Analysis of alternatives
The 3 available alternatives are
1. Maintain Status Quo, ie, BTC prices at $4 while C & P prices at $3. In this scenario C & P enjoys major
market share while not making good profit margins where as BTC while losing their market share they
are able to cover their costs and claim profits through higher price. This also doesnt result in shrinkage
of the market size
2. BTC reduces its price to $3. In this scenario BTC will mostly regain their market share but may not be
able to cover their costs through the price. There is no loss of market size in this scenario.

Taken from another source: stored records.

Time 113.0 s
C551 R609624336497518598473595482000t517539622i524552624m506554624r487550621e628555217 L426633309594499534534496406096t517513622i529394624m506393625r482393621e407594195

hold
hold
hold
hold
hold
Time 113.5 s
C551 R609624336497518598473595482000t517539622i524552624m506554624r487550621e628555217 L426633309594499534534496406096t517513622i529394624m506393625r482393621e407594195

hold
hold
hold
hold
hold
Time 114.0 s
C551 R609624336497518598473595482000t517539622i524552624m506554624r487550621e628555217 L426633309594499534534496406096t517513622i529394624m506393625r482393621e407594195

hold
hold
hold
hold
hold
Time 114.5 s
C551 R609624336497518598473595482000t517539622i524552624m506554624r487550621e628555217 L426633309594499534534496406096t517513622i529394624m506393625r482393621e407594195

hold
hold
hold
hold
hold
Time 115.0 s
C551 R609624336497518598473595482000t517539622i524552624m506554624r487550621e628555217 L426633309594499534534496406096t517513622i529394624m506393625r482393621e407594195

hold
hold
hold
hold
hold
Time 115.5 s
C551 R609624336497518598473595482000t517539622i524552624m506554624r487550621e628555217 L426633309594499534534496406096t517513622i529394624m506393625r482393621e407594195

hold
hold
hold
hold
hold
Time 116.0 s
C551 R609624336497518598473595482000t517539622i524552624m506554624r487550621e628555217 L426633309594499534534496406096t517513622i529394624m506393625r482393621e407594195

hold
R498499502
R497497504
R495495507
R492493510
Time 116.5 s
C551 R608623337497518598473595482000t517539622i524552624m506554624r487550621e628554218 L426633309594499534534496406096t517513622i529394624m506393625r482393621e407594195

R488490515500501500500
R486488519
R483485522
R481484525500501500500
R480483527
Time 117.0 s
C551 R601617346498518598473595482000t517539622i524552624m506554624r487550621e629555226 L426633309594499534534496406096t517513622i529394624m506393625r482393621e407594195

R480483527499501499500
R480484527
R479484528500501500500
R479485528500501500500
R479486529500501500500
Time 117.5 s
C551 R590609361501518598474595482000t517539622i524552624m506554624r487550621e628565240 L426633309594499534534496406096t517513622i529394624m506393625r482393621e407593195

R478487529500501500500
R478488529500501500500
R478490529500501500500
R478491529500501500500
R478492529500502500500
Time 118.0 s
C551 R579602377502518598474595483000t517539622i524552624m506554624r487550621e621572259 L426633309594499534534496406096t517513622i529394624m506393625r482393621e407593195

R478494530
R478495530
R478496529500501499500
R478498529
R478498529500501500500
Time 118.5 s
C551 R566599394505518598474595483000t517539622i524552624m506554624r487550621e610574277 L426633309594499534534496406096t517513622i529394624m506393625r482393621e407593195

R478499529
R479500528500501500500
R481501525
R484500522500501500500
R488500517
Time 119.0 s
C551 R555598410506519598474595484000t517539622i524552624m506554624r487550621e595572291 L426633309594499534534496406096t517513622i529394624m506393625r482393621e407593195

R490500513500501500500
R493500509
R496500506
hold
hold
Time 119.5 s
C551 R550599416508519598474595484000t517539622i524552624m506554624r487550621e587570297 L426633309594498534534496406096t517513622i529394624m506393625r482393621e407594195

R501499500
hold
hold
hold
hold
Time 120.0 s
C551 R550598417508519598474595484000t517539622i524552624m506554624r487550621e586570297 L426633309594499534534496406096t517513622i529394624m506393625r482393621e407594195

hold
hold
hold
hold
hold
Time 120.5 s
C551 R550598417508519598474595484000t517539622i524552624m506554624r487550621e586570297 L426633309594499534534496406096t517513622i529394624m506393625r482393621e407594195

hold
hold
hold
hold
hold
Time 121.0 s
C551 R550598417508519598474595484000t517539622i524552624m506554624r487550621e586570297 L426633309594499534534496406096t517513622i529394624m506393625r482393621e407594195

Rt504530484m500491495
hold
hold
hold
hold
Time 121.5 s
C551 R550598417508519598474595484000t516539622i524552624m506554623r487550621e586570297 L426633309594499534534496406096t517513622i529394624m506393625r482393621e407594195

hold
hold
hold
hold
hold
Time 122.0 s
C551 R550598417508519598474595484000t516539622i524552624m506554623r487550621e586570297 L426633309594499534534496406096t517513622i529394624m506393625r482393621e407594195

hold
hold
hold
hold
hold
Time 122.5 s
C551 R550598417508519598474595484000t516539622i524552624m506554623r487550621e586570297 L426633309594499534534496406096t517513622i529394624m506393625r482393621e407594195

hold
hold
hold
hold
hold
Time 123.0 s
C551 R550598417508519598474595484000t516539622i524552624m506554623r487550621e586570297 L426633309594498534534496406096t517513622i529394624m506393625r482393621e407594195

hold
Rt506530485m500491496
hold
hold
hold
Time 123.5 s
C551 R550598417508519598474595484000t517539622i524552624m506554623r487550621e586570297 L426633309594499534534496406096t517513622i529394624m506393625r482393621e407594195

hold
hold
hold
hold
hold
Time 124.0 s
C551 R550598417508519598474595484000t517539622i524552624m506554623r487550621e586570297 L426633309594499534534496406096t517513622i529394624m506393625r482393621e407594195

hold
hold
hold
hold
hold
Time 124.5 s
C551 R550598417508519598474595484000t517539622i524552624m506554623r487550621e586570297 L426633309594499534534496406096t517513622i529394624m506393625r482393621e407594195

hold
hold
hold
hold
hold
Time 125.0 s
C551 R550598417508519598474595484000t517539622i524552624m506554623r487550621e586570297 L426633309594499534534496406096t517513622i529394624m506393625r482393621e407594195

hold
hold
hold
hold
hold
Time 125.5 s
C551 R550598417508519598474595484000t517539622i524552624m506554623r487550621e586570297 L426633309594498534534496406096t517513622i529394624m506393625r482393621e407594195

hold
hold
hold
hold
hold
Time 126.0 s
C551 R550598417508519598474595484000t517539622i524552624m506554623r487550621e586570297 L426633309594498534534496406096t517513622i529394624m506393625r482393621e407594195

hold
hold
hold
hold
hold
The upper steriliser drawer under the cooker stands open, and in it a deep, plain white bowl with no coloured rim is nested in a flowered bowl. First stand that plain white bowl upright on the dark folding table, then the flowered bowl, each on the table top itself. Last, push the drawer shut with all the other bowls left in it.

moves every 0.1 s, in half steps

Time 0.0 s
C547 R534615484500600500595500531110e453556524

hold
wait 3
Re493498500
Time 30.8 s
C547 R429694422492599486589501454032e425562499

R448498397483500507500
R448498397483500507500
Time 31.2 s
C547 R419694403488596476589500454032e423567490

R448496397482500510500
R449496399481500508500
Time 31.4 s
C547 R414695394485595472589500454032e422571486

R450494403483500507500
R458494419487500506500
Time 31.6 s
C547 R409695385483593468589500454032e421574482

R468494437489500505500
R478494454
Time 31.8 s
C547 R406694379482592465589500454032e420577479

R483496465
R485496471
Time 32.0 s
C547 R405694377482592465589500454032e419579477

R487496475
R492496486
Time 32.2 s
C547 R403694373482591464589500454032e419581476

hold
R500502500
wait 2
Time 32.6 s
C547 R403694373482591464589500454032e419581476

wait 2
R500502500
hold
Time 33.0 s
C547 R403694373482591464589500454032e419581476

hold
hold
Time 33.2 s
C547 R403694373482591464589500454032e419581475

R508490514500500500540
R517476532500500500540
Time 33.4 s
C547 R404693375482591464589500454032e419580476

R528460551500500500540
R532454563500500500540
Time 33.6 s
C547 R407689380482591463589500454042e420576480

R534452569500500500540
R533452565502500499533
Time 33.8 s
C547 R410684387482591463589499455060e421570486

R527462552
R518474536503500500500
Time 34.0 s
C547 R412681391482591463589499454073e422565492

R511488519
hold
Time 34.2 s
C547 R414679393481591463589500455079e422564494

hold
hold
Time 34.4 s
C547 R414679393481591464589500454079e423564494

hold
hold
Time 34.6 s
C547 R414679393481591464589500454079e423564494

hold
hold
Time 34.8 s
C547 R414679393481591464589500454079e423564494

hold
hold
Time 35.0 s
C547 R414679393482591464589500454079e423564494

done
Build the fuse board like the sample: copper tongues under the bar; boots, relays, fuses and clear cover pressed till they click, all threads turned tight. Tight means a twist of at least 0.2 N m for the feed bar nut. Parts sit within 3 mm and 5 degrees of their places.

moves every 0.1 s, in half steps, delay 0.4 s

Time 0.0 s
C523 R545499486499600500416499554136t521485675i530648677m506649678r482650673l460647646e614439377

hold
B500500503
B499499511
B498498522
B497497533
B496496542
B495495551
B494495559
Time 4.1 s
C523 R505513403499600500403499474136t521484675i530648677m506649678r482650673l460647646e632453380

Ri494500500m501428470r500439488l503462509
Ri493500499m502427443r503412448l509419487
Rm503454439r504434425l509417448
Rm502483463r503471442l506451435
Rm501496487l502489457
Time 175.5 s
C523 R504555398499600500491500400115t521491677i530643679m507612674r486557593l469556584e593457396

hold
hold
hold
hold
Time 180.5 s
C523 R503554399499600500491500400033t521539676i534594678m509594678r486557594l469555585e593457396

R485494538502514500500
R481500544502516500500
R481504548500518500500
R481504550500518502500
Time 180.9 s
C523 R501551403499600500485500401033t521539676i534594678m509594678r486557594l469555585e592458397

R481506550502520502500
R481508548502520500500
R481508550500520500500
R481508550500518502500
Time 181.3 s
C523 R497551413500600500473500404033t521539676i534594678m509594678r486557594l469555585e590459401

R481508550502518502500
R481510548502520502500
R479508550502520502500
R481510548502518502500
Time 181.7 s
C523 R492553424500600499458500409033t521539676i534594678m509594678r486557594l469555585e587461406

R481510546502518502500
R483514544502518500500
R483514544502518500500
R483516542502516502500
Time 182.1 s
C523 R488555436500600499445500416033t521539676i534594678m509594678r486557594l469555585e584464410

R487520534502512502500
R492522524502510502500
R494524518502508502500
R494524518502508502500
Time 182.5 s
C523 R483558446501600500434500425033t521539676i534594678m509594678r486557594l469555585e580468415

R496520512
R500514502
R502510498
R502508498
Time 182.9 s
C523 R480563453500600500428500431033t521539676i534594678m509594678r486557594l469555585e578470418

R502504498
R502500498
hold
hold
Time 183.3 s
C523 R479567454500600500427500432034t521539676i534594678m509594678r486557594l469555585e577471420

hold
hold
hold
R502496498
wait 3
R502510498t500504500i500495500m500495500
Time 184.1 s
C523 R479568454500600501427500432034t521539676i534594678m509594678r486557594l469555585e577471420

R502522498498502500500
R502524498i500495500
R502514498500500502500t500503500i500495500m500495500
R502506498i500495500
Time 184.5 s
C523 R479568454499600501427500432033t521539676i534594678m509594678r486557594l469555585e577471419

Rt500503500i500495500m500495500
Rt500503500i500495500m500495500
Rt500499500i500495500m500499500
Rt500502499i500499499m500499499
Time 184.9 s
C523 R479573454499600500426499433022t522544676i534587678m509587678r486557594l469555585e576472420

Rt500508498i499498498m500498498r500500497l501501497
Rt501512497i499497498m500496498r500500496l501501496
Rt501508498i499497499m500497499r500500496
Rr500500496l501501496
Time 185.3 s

3. C & P raises their price to $4. This will result in market shrinkage by 20% . Both players will enjoy
greater profit margins in this scenario. But both players raising their prices simultaneously may be
regarded as collusion and deemed illegal.
Cost Analysis
The relevant costs to be considered while calculating the contribution to profits of T-30 are
Direct Labor
Material.
Material Spoilage.
Direct Department Expense
Expenses that are not related to the scale of production of T-30 can be excluded. Also the expenses that
have been allocated to cover costs which are common to other items can be excluded.
Following 1st Alternative
From Exhibit 2 we find that at production level of 75,000 units the relevant costs for BTC are:-
Direct Labour $0.80
Material $0.40
Material Spoilage $0.04
Direct Dept Exp $0.12
Total Relevant cost $1.36
Price $4
Contribution $2.64
Total contribution = 75000*2.64= $198,000
For C & P corresponding production =150,000
Direct Labour $0.74
Material $0.40
Material Spoilage $0.038
Direct Dept Exp $0.1
Total Relevant cost $1.278
Price $3
Contribution $1.722
Total Contribution $258,300
Following 2nd Alternative
From Exhibit 2 we find that at production level of 125,000 units the relevant costs for BTC are:-
Direct Labour $0.76
Material $0.40
Material Spoilage $0.038
Direct Dept Exp $0.1
Total Relevant cost $1.298
Price $3
Contribution $1.70
Total contribution = 125000*1.70= $212,750
For C & P corresponding production =100,000
Direct Labour $0.78
Material $0.40
Material Spoilage $0.040
Direct Dept Exp $0.112
Total Relevant cost $1.332
Price $3
Contribution $1.67
Total Contribution $166,800
Following 3rd Alternative
Due to 20% shrinkage of market size the production level of BTC will be 100,000. Corresponding relevant
costs for BTC are:-
Direct Labour $0.780
Material $0.40
Material Spoilage $0.04
Direct Dept Exp $0.112
Total Relevant cost $1.332
Price $4
Contribution $2.67
Total contribution = 100,000*2.67= $266,800
C & P corresponding production =80,000
Direct Labour $0.8
Material $0.40
Material Spoilage $0.040
Direct Dept Exp $0.112
Total Relevant cost $1.352
Price $4
Contribution $2.648
Total Contribution 80,000*2.648=211,840
Conclusion
From the analysis we find that the combined profit of the firms is maximum when both firms go for a
price of $4. This may be regarded as collusion because the firms are required to set their prices
independently and a simultaneous rise in prices may lead to legal action.
Moreover, we see that C&P obtains maximum profits when it lists a price of $3 and BTC prices at $4.
Hence it is highly unlikely that C&P increase their price to $4. So, in-order to increase the overall
contribution BTC should reduce their price to $3.